In contrast, the court found that respondent’s use of Clearwire’s own Single Customer Case, which was prepared by Clearwire management in the ordinary course of business, was the more, and indeed only, reliable set of projections, as Clearwire’s management had significant experience in preparing long-term financial projections, and they regularly updated the Single Customer case, and even did so as recently as May 2013, within a month of the merger agreement.  While those projections did contemplate a significant increase in Sprint’s wholesale payments to Clearwire, the assumptions did not reflect the astronomical increases that the court found petitioners’ projections to rely on.  And in all events, the court found that Clearwire had tried for years to obtain additional customers, without success, and that there was no reason to believe that it would have had greater success in obtaining any additional customers in the years going forward.  Given its finding that the Single Customer Case was the most reliable set of projections reflecting Clearwire’s operative reality as of the merger date, the court adapted wholesale the respondent’s expert’s use of those projections in his DCF.

C. The Court Found Reasonable a Perpetuity Growth Rate Set at the Midpoint of Inflation and GDP

The only other significant differential in the parties’ DCF analysis was the perpetuity growth rate.  The court agreed with the respondent’s expert’s (Cornell’s) use of a perpetuity growth rate at 3.35%, which represented the midpoint of inflation and GDP growth. The petitioners’ expert (Jarrell) used a perpetuity growth rate of 4.5%, which represented expected GDP growth.  To the extent that Jarrell’s justification for his use of GDP growth was based on Clearwire’s expected performance under the Full Build Projections, the court rejected that rationale, having rejected the notion that the Full Build Projections reflected the realistic future performance of Clearwater for the projection period.  Indeed, the court found Cornell’s choice of the midpoint between inflation and GDP to be more realistic — if anything, more generous for Clearwire — given the likelihood that Clearwire would require ongoing financing from Sprint in order to remain solvent under the Single Customer Case.
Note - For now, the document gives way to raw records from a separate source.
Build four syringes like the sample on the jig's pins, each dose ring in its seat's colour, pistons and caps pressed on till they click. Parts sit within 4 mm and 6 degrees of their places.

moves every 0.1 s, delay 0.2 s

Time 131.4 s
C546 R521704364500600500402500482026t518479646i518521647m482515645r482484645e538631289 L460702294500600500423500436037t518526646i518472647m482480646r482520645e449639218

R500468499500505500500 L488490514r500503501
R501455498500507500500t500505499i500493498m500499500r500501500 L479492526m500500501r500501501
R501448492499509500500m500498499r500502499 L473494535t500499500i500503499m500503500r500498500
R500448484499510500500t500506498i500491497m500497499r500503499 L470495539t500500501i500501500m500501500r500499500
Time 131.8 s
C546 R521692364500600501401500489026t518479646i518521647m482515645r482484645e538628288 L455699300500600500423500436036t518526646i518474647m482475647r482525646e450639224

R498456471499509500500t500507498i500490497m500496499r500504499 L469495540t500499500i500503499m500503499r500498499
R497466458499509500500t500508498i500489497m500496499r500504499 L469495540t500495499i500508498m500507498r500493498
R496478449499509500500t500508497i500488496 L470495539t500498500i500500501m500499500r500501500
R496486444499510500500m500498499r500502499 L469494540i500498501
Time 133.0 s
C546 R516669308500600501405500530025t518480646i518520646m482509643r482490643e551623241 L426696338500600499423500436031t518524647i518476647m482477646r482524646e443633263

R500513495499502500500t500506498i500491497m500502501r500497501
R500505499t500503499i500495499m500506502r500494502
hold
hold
The court proceeded to discuss minor differences in some of the components of the discount rate, as well as the parties’ dispute over the value that should be added to the DCF based on Clearwire’s unused spectrum.  Once again, the court generally rejected Jarrell’s assumptions in these areas, although none of these issues had a significant impact on the valuation analysis.

IV. Conclusion

Based on these factors, the court adapted Cornell’s DCF valuation in its entirety, and awarded the petitioners fair value at $2.13 per share, the value that Cornell had arrived at.  In so holding, the court repeatedly cited the recent PetSmart decision to underscore the principle that Delaware Chancery prefers that the projections used in a DCF be derived from contemporaneous management projections that are prepared in the ordinary course of business.  Such projections are generally deemed more reliable as they are prepared by management — who has the best first-hand knowledge of the company’s operations — and they are generally not influenced by transactional dynamics or tainted by hindsight-driven litigation considerations.  But unlike PetSmart, here the court did not peg fair value at merger price given that a case could be made that the previously agreed-to price of $2.97 itself reflected fair value, and that the $5 price that followed the bidding war with DISH was loaded with synergies and was not predicated on valuation fundamentals that were materially different from those used to support the initial $2.97 price.